Ultimately, what can you do when the pursuit of the dollar trumps everything else?

I always hated Twitter, and I still hate it. Maybe that's primarily because I've never had much success on the platform? However, I pay their verified user subscription so that I can still access tweetdeck to read breaking news. I haven't really noticed much of a change on the site. The community notes feature seems to work well though.

Machine learning algorithms are simply optimizing based on a reward. When you overoptimize towards one metric things tend to go awry. Hence why YouTube is nothing but clickbait thumbnails now. An economy is the same thing only it's composed of multiple agents trying to maximize their rewards. How do you balance out such a system to include other factors into its decisions?

Community is able to provide at least some of those missing incentives. The actors involved know each other, and know that they will continue to interact with each other regularly in the future. Your own success hinges in part on other members of the community. So there's then an incentive to make every member of the community as strong as possible.
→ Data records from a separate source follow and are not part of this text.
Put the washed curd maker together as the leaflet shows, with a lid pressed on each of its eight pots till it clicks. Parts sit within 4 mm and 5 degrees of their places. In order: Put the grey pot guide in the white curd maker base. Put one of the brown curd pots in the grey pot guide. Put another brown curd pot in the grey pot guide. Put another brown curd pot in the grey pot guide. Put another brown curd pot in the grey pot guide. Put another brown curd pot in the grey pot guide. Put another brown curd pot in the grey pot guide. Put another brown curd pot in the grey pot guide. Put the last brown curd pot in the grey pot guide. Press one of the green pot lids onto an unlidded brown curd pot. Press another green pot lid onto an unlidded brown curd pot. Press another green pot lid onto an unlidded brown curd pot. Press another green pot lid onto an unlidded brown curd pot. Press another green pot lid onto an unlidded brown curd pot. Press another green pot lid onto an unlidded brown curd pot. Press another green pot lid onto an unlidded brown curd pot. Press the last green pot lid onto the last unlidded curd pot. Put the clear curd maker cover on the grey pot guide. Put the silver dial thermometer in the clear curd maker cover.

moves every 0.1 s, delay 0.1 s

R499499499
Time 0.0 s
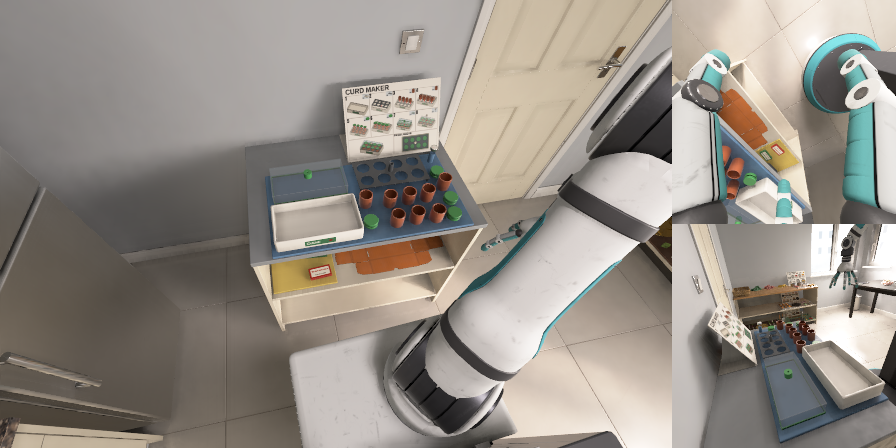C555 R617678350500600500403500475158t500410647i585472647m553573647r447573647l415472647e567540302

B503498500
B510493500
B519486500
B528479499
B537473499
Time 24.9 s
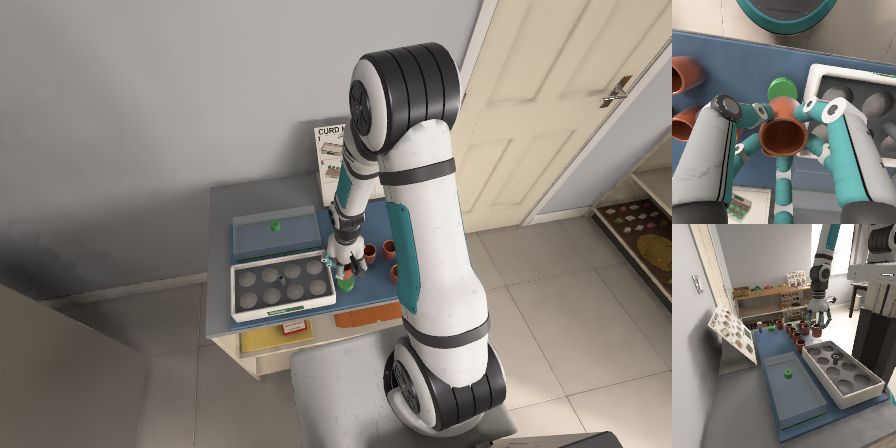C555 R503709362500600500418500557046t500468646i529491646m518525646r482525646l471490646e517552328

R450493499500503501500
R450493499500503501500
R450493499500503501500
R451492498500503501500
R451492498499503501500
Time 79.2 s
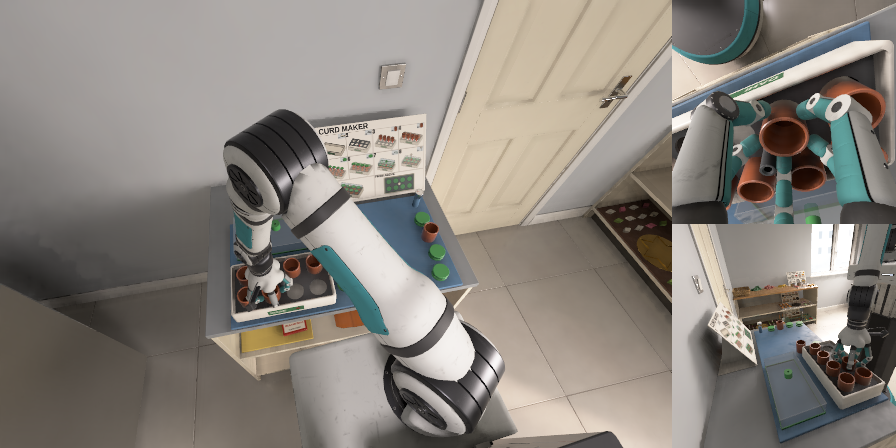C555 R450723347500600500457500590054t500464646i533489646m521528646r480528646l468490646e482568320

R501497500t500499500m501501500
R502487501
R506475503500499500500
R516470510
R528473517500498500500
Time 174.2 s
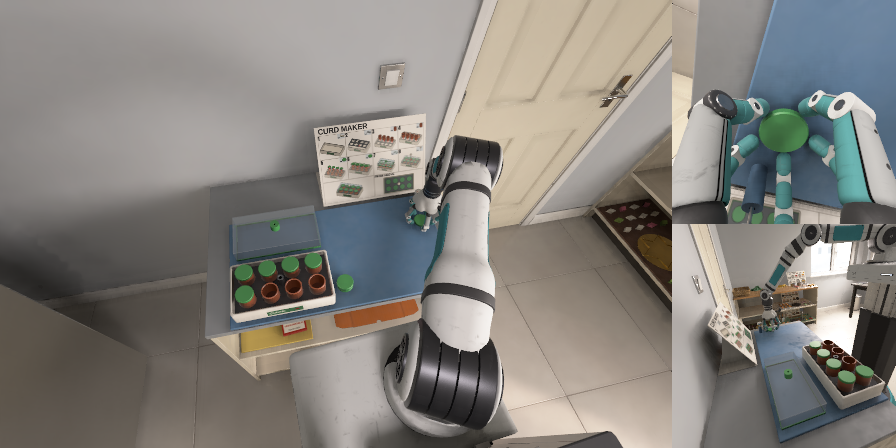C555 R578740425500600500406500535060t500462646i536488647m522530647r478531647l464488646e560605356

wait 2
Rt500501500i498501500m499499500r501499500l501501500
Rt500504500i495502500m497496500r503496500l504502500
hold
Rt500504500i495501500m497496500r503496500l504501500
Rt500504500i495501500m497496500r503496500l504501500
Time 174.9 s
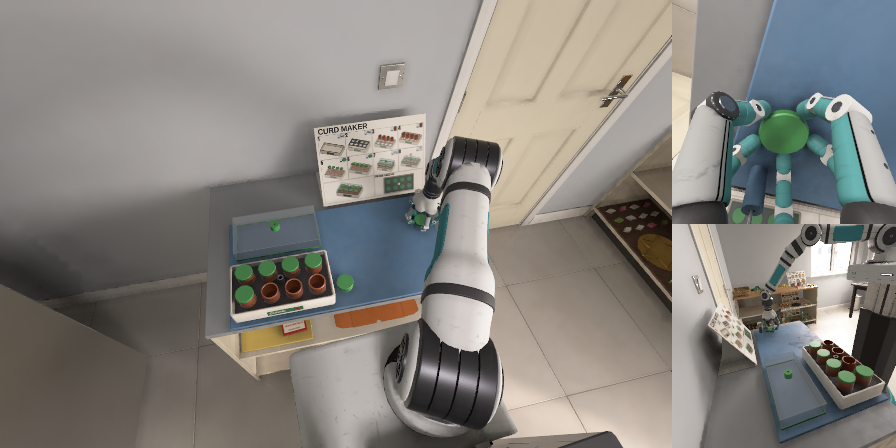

The only problem is that communities don't seem to scale very well past Dunbar's number of 200 active people or so. Larger than that and the incentives disappear as people see each other as strangers. So we create laws to give those incentives. Which then brings along all the issues we are so familiar with in the modern day. Laws have unintended consequences. The system becomes too complex. It gives considerable power to lawmakers which is its own perverse incentive. It seems that once you incorporate discretionary decisions into your system those decisions then become the weak point of the system. The only way you can improve the system is making better decisions. Something I'm not too confident in society doing any time soon.

At which point I feel that the only thing we can really do is to focus on smaller communities. I don't know if there's a real solution to the bigger issues, but I don't think we're going to get there if our communities are weak. Yet that's what we've let happen over the past 20 years both in real life and on the internet.
 

Igoy

dea ex machina
Jan 20, 2008
2,143
8
38
34
Norwich, England.
slave-riot.co.uk
I remain hopeful that there will become where social media will become so toxic (more than it is already) that it'll kind of implode on itself and people will seek out smaller communities with similar interests once more.

There was certainly something 'magical' about the heydays you're referring to, perhaps as Brizz said, it was the "promise" of what was on offer whereas everything is at our finger tips now. For better or for worse.

That said, I don't think it helps life doesn't particularly lend itself well now to having the free time we all once had to invest in social networks as we once did. Having 3 / 4 hours to myself to game is a luxury these days when trying to balance work / life / relationships etc. But even looking at IRC -v- Discord... IRC, we'd all sit there chatting sh-t with each other all evening, some playing games etc. Discord largely is now condensed down to somebody popping up out of the woodwork, a few messages get exchanged, and it goes quiet again for a few weeks.

That said, to echo my thoughts in the BuF Reunion Thread - pleasantly surprised to see so many people still around. Definitely still some members I think of and wonder how they are etc.